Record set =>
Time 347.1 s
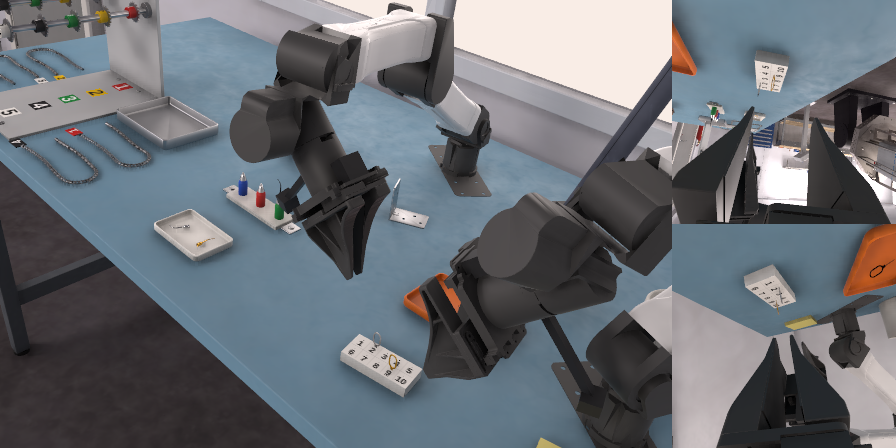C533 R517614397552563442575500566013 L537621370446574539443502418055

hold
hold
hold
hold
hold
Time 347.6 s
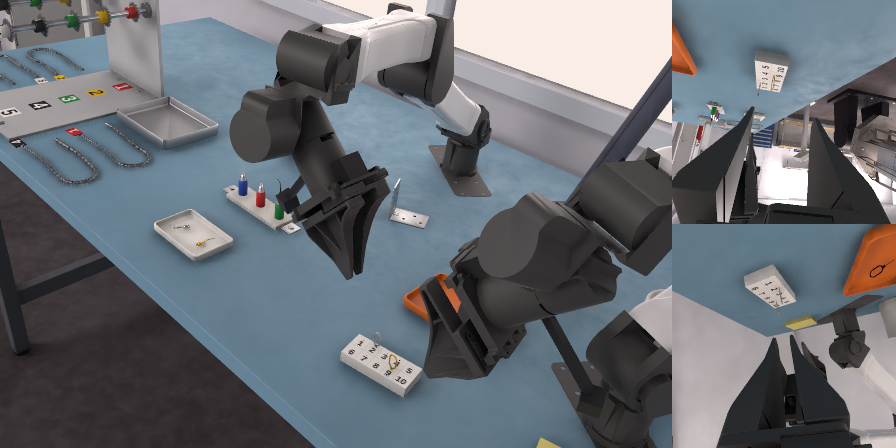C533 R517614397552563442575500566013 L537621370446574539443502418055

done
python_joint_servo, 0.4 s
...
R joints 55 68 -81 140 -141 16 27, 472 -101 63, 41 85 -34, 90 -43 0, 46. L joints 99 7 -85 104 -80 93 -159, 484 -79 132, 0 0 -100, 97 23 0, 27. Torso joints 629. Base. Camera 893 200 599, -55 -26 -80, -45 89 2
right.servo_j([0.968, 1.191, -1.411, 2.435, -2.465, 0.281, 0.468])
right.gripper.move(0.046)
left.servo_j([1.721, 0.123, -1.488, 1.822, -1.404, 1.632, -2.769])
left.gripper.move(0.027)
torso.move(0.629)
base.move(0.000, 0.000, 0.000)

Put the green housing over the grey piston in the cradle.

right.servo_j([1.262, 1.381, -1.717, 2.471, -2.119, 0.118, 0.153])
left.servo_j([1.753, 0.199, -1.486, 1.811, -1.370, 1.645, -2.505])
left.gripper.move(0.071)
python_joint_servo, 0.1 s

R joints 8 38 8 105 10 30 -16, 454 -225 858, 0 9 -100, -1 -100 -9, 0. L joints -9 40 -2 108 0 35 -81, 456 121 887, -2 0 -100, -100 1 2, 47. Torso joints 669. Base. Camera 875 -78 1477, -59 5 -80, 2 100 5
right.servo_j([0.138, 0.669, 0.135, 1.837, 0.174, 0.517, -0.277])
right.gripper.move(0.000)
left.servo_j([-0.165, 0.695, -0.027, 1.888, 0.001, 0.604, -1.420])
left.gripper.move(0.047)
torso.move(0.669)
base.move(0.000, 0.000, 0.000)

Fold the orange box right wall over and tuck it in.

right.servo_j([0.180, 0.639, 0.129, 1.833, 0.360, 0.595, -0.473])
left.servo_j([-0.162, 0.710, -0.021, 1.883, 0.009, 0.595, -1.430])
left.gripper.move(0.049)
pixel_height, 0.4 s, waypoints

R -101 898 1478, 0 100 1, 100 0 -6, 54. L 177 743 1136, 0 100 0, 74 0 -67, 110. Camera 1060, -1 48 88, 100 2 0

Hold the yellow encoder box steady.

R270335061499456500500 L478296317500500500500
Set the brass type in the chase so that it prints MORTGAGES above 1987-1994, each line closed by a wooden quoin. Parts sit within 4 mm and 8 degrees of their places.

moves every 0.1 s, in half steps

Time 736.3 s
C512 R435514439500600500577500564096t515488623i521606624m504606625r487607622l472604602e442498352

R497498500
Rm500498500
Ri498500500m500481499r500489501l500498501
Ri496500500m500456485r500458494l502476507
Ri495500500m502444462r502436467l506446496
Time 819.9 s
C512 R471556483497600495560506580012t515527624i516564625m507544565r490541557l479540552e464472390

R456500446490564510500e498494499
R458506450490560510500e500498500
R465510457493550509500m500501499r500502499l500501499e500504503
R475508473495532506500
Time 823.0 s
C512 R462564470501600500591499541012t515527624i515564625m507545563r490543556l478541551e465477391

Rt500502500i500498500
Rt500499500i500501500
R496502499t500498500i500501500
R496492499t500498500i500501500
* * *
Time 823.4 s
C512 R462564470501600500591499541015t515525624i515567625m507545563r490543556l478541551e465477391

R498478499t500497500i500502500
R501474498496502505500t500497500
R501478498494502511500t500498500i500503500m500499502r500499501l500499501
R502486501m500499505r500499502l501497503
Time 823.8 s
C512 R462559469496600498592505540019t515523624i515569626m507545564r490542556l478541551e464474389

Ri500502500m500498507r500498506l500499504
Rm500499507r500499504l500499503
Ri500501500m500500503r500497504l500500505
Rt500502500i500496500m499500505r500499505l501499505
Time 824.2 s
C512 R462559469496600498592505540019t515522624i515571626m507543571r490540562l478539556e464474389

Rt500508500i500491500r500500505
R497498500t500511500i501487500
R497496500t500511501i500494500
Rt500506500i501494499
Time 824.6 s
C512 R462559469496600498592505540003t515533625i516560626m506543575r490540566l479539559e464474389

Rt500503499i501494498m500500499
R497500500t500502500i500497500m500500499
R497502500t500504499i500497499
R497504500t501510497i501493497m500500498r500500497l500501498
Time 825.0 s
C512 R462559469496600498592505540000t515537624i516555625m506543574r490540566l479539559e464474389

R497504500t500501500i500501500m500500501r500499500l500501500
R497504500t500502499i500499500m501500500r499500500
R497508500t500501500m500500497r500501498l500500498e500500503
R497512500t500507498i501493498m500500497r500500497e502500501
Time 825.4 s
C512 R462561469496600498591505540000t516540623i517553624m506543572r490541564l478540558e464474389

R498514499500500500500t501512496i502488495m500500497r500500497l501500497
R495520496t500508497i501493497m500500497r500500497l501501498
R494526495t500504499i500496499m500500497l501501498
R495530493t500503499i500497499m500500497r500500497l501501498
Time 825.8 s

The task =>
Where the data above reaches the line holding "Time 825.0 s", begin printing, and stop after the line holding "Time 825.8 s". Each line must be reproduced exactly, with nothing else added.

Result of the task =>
Time 825.0 s
C512 R462559469496600498592505540000t515537624i516555625m506543574r490540566l479539559e464474389

R497504500t500501500i500501500m500500501r500499500l500501500
R497504500t500502499i500499500m501500500r499500500
R497508500t500501500m500500497r500501498l500500498e500500503
R497512500t500507498i501493498m500500497r500500497e502500501
Time 825.4 s
C512 R462561469496600498591505540000t516540623i517553624m506543572r490541564l478540558e464474389

R498514499500500500500t501512496i502488495m500500497r500500497l501500497
R495520496t500508497i501493497m500500497r500500497l501501498
R494526495t500504499i500496499m500500497l501501498
R495530493t500503499i500497499m500500497r500500497l501501498
Time 825.8 s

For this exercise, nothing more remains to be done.